- Born: Edward Stuart Pratt 8 December 1995 (age 30)

YouTube information
- Channel: EdPratt;
- Years active: 2014 – present
- Subscribers: 582 thousand
- Views: 105.1 million

= Ed Pratt =

British unicyclist and circumnavigator

Edward Stuart Pratt (born 8 December 1995) is a British YouTuber. Between 2015 and 2018, he circumnavigated the globe by unicycle, and in 2023 he started a series of "Source to Sea" journeys where he attempts to travel the length of rivers, only allowing himself to make progress while in the river.

== World unicycle tour ==
In March 2015, 19-year-old Pratt set off from his home in Curry Rivel, Somerset, to circumnavigate the globe by unicycle. During the challenge, he cycled approximately 21,000 mi and returned home three-and-a-half years later. He filmed his trip and posted videos about it on his YouTube channel.

Pratt's route took him from the UK through Europe to Turkey, through Asia via a Caspian Sea ferry and south-east Asia to Singapore before flying to Perth. He cycled across Australia to Sydney, and flew to New Zealand's South Island. From Auckland, he flew to San Francisco and traversed the U.S. before flying from New York to Edinburgh. His final cycle took him south from Scotland to Chilthorne Domer in Somerset, England. During the journey, Pratt taught English as a foreign language in Bishkek, Kyrgyzstan, for six months. In Australia, Pratt met Mark Beaumont who was on his world record attempt around the world.

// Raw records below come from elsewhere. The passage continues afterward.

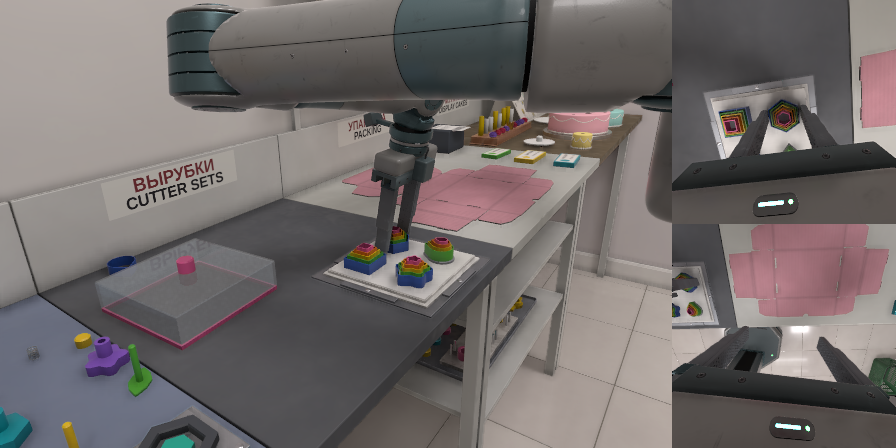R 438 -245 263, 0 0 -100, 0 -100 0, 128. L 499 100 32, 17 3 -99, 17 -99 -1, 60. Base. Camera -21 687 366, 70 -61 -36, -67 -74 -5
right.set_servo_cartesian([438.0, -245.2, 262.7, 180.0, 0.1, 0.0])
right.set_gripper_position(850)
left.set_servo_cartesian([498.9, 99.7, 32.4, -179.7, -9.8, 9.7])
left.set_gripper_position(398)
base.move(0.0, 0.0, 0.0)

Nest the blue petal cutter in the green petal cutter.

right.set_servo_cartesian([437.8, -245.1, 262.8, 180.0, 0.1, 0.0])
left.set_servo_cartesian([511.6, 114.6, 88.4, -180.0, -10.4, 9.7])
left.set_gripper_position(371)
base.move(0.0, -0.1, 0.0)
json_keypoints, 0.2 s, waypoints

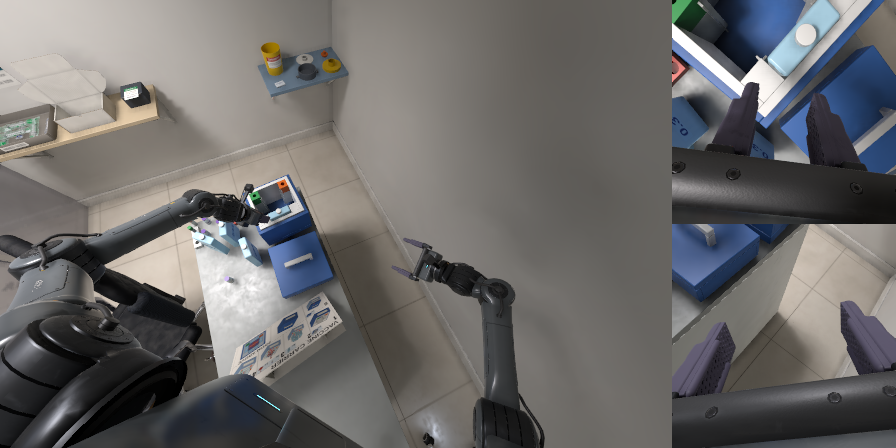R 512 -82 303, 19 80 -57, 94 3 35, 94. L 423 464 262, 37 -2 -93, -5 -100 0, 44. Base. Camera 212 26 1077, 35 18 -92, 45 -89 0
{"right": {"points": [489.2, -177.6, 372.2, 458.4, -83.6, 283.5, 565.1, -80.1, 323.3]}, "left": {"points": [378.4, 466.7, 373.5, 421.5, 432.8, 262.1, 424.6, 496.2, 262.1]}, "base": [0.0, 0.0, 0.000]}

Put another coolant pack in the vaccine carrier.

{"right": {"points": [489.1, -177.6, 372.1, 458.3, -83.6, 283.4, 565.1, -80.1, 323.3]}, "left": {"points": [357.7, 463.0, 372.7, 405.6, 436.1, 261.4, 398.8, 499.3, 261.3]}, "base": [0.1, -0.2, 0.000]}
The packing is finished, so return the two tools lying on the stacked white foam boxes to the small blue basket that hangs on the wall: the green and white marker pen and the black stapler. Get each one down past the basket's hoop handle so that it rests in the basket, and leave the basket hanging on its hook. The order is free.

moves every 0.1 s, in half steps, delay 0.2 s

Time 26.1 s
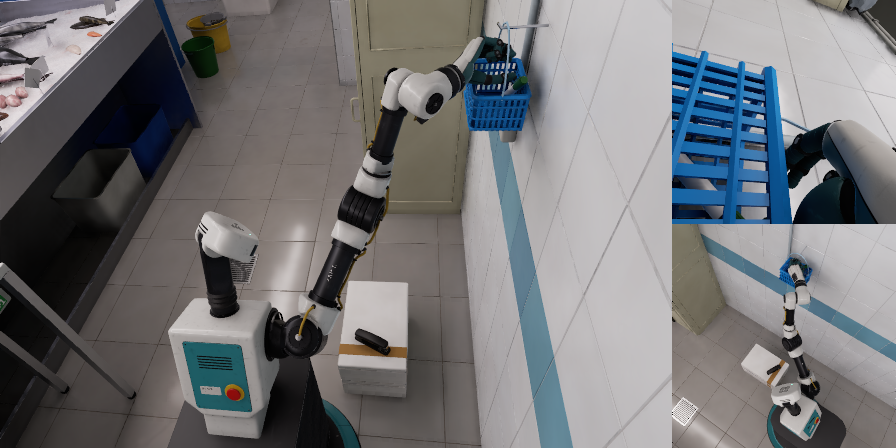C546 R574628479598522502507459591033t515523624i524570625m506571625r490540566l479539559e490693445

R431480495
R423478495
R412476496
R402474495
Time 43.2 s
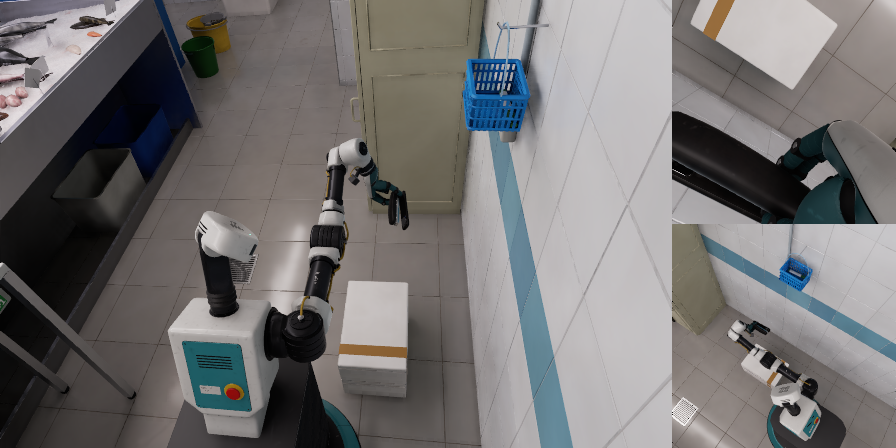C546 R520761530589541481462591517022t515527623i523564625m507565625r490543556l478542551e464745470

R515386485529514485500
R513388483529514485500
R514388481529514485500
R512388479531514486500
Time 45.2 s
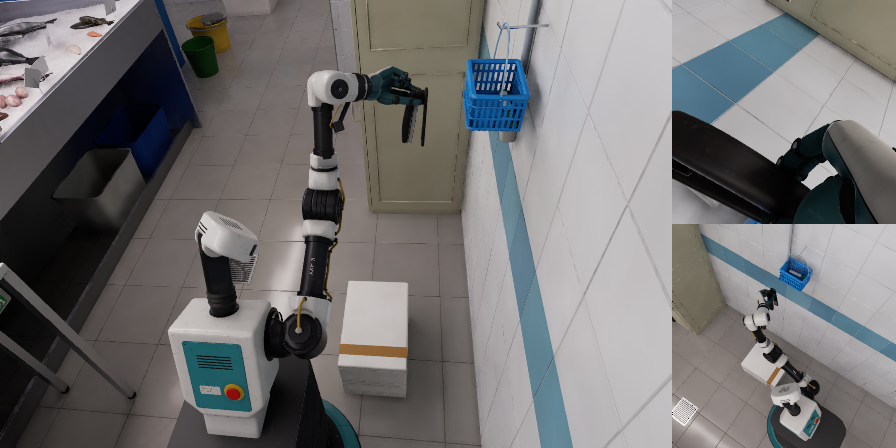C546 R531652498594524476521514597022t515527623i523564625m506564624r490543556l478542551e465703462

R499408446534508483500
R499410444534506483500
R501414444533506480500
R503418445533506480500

He ended at the headquarters of School in a Bag, a local charity providing backpacks containing educational tools and materials for poor and vulnerable children around the world, for which he raised over £300,000 during the challenge. Pratt arrived back home in July 2018. In October 2018 he was awarded the 1015th Points of Light award and was commended by British Prime Minister Theresa May through a letter.

In 2020, Pratt acknowledged that he did not follow Guinness World Record regulations he had been given, citing his extended stay in Kyrgyzstan due to harsh winter weather and a near car accident in Kazakhstan earlier and missing the second mandated antipodal point in Madrid (the other being Auckland). Instead, Pratt said that he stuck to his own rules which required him to only progress under his own power by cycling, walking, or pushing the unicycle at steep sections and stated that he took pride in knowing that "apart from the watery bits, there's an unbroken unicycle tire track around the entire planet". In the video, Pratt corrected news outlets that reported that he was the first person to circumnavigate the earth on a unicycle as he hadn't fully completed it officially and also acknowledged the earlier attempt by Wally Watts in the 1970s, which Pratt said had originally inspired him, and interviewed Watts for a video.

== "Source to Sea" ==
In 2023, Pratt travelled from the source of the River Parrett in Somerset to Burnham-on-Sea, where it discharges into the Bristol Channel.

In 2024, he undertook a River Thames "Source to Sea" challenge, travelling the 201 mi from Thames Head at Coates, Gloucestershire, to Sheerness on the Thames Estuary.

In 2025, he completed a third "Source to Sea" challenge going down the River Tay, starting at the top of Ben Oss. It took him 28 days to reach his final destination of Broughty Ferry.